Langues supplémentaires

C# : Veuillez suivre les instructions de configuration de C# sur la page des bibliothèques clientes, puis consultez la documentation de référence sur Video Intelligence pour .NET.

PHP : Veuillez suivre les instructions de configuration pour PHP sur la page des bibliothèques clientes, puis consultez la documentation de référence sur Video Intelligence pour PHP.

Ruby : Veuillez suivre les instructions de configuration pour Ruby sur la page des bibliothèques clientes, puis consultez la documentation de référence sur Video Intelligence pour Ruby.

Effectuer une requête de détection de texte pour un fichier vidéo local

Les exemples suivants illustrent la détection de texte sur un fichier stocké en local.

REST

Envoyer une requête d'annotation vidéo

Pour effectuer l'annotation d'un fichier vidéo local, veillez à encoder son contenu en base64. Incluez le contenu encodé en base64 dans le champ inputContent de la requête. Pour en savoir plus sur l'encodage du contenu d'un fichier vidéo en base64, consultez la page Encoder en base64.

Vous trouverez ci-dessous la procédure à suivre pour envoyer une requête à la méthode videos:annotate. L'exemple utilise Google Cloud CLI pour créer un jeton d'accès.

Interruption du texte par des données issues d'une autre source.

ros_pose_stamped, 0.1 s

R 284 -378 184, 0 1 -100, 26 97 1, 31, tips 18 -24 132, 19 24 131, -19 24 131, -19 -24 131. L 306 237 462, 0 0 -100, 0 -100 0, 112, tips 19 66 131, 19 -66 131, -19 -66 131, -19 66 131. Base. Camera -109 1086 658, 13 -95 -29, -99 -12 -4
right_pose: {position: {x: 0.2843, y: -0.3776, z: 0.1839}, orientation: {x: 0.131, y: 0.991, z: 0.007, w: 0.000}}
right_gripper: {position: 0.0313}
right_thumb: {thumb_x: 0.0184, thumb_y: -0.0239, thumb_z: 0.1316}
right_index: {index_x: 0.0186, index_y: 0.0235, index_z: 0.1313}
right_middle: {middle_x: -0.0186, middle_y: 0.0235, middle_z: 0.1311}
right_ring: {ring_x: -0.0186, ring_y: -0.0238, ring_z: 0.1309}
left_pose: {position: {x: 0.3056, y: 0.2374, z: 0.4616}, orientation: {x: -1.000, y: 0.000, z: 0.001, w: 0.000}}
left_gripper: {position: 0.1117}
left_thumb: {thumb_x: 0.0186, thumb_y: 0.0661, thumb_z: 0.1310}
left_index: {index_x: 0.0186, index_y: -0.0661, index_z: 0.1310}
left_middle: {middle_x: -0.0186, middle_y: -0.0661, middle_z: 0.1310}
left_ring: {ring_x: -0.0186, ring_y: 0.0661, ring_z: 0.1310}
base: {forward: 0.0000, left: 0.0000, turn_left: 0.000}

Pour obtenir des instructions sur l'installation de Google Cloud CLI, consultez le guide de démarrage rapide de l'API Video Intelligence.

Avant d'utiliser les données de requête ci-dessous, effectuez les remplacements suivants :

"inputContent": BASE64_ENCODED_CONTENT
Par exemple :
"UklGRg41AwBBVkkgTElTVAwBAABoZHJsYXZpaDgAAAA1ggAAxPMBAAAAAAAQCAA..."
LANGUAGE_CODE : [Facultatif] Par exemple, "en-US"
PROJECT_NUMBER : identifiant numérique de votre projet Google Cloud

Méthode HTTP et URL :

POST https://videointelligence.googleapis.com/v1/videos:annotate

Corps JSON de la requête :

{
  "inputContent": "BASE64_ENCODED_CONTENT",
  "features": ["TEXT_DETECTION"],
  "videoContext": {
    "textDetectionConfig": {
      "languageHints": ["LANGUAGE_CODE"]
    }
  }
}

Pour envoyer votre requête, développez l'une des options suivantes :

curl (Linux, macOS ou Cloud Shell)

Enregistrez le corps de la requête dans un fichier nommé request.json, puis exécutez la commande suivante :

curl -X POST \
     -H "Authorization: Bearer $(gcloud auth print-access-token)" \
     -H "x-goog-user-project: PROJECT_NUMBER" \
     -H "Content-Type: application/json; charset=utf-8" \
     -d @request.json \
     "https://videointelligence.googleapis.com/v1/videos:annotate"

PowerShell (Windows)

Enregistrez le corps de la requête dans un fichier nommé request.json, puis exécutez la commande suivante :

$cred = gcloud auth print-access-token
$headers = @{ "Authorization" = "Bearer $cred"; "x-goog-user-project" = "PROJECT_NUMBER" }

Invoke-WebRequest `
    -Method POST `
    -Headers $headers `
    -ContentType: "application/json; charset=utf-8" `
    -InFile request.json `
    -Uri "https://videointelligence.googleapis.com/v1/videos:annotate" | Select-Object -Expand Content

Vous devriez recevoir une réponse JSON de ce type :

{
  "name": "projects/PROJECT_NUMBER/locations/LOCATION_ID/operations/OPERATION_ID"
}

Si la réponse aboutit, l'API Video Intelligence renvoie le name de votre opération. L'exemple ci-dessus montre un exemple de ce type de réponse, où project-number est le nom de votre projet et operation-id est l'ID de l'opération de longue durée créée pour la requête.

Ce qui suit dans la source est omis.